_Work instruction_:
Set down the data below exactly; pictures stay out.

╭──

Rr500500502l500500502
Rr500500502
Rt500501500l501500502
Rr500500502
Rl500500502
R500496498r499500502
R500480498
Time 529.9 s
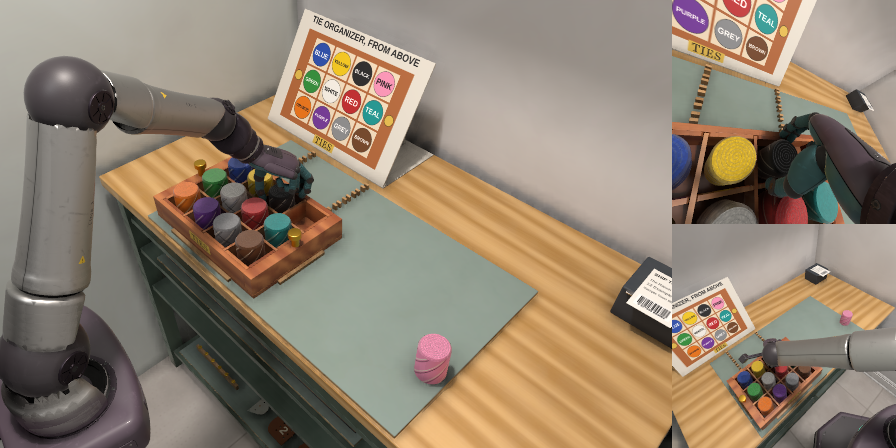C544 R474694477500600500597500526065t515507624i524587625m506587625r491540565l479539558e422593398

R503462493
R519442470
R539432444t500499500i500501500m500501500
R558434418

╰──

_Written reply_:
Rr500500502l500500502
Rr500500502
Rt500501500l501500502
Rr500500502
Rl500500502
R500496498r499500502
R500480498
Time 529.9 s
C544 R474694477500600500597500526065t515507624i524587625m506587625r491540565l479539558e422593398

R503462493
R519442470
R539432444t500499500i500501500m500501500
R558434418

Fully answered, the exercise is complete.